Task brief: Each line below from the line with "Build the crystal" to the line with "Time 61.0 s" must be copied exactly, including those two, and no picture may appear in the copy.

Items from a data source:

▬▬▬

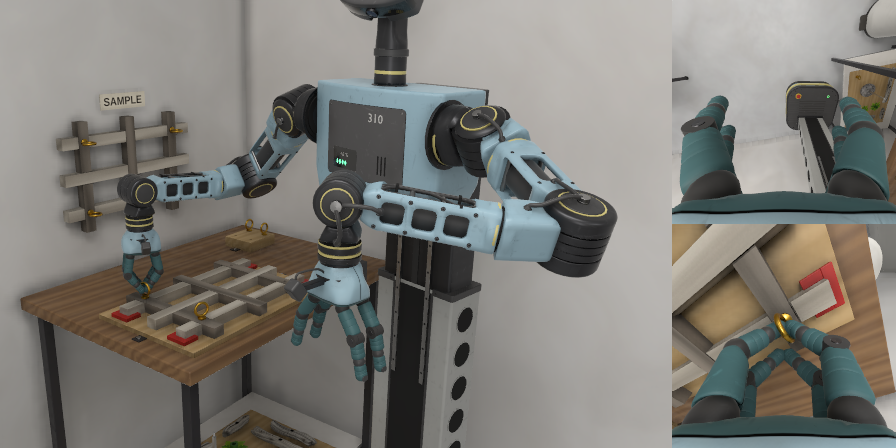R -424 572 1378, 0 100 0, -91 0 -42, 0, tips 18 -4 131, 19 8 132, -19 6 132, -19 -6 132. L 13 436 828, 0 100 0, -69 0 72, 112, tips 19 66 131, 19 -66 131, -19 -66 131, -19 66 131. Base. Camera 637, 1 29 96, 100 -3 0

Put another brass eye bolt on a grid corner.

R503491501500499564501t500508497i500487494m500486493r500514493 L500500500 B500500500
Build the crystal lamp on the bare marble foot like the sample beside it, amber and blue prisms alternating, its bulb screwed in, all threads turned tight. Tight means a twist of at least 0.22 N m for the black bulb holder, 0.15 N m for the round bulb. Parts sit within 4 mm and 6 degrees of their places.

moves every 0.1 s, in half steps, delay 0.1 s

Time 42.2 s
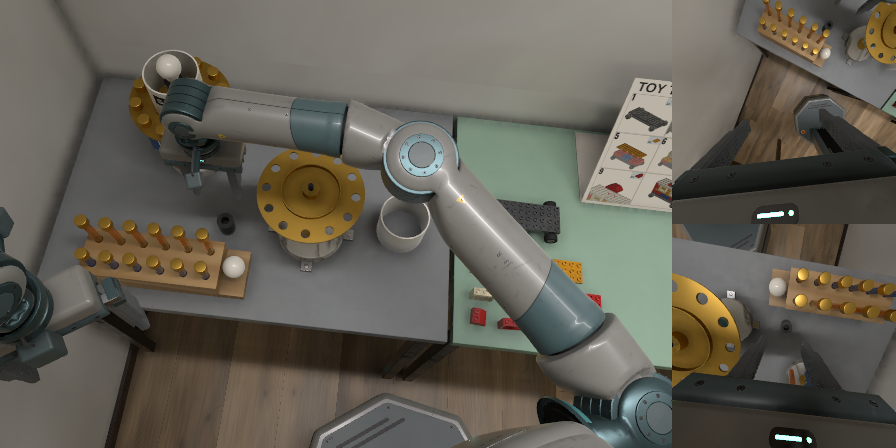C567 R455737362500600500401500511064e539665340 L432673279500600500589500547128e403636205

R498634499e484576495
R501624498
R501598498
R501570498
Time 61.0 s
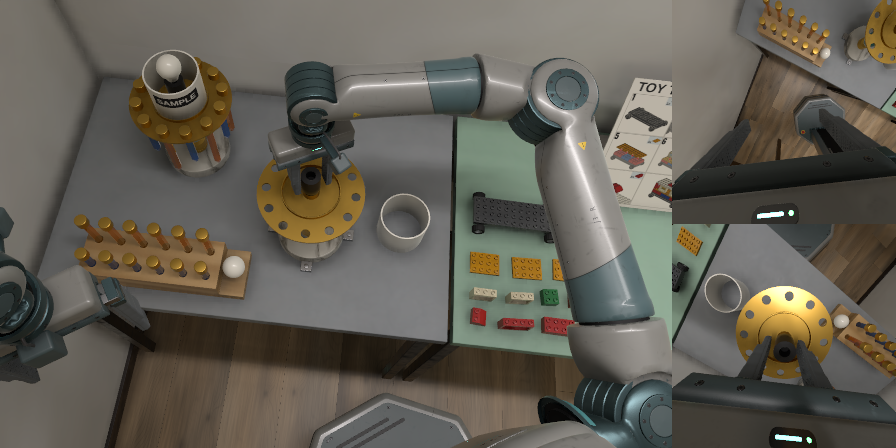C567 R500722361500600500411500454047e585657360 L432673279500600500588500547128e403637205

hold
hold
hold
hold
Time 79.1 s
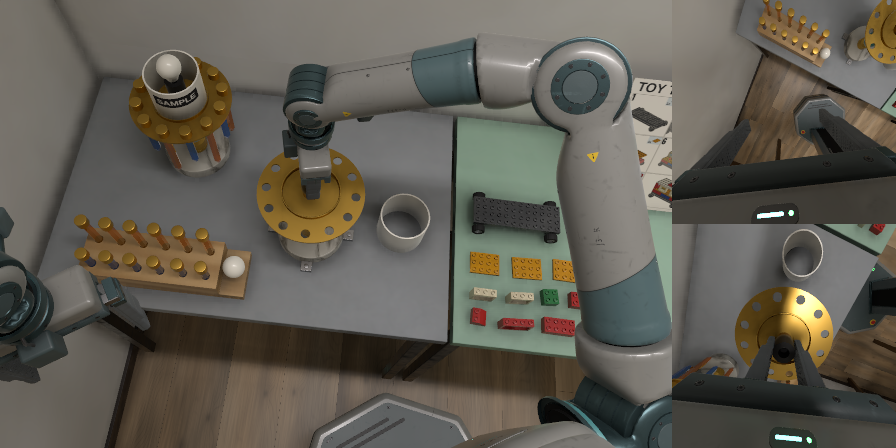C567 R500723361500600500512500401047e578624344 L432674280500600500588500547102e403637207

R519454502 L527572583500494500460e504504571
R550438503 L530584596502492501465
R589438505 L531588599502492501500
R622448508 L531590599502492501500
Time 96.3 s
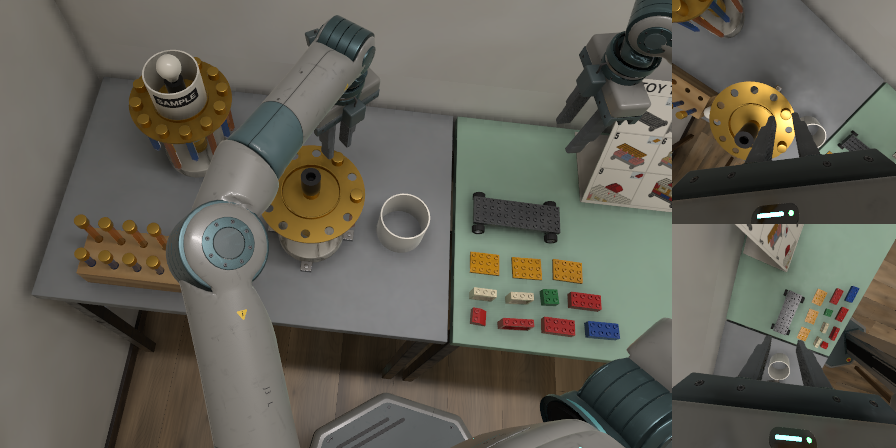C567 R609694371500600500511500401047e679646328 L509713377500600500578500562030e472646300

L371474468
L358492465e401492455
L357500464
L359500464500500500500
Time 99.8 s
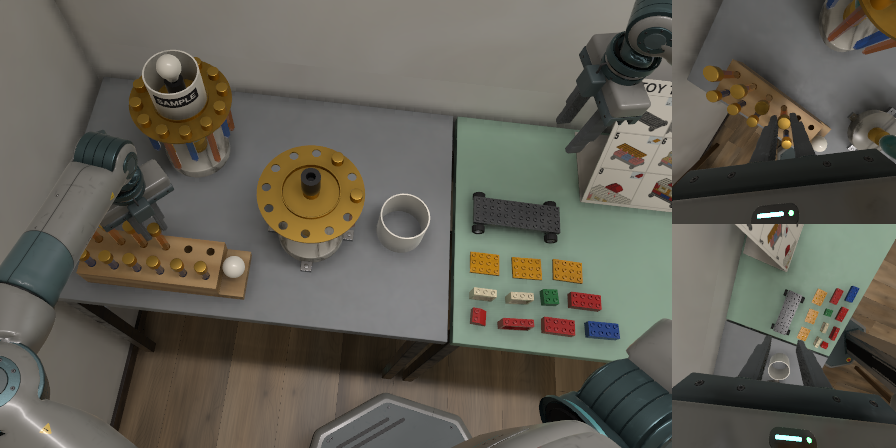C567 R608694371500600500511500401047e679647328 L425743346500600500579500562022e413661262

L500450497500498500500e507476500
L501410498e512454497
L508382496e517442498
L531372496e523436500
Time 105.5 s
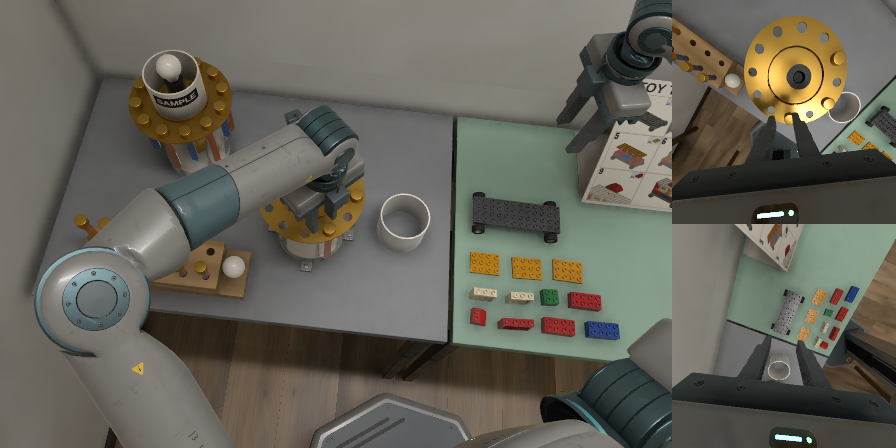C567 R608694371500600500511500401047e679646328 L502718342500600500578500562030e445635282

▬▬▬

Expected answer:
Build the crystal lamp on the bare marble foot like the sample beside it, amber and blue prisms alternating, its bulb screwed in, all threads turned tight. Tight means a twist of at least 0.22 N m for the black bulb holder, 0.15 N m for the round bulb. Parts sit within 4 mm and 6 degrees of their places.

moves every 0.1 s, in half steps, delay 0.1 s

Time 42.2 s
C567 R455737362500600500401500511064e539665340 L432673279500600500589500547128e403636205

R498634499e484576495
R501624498
R501598498
R501570498
Time 61.0 s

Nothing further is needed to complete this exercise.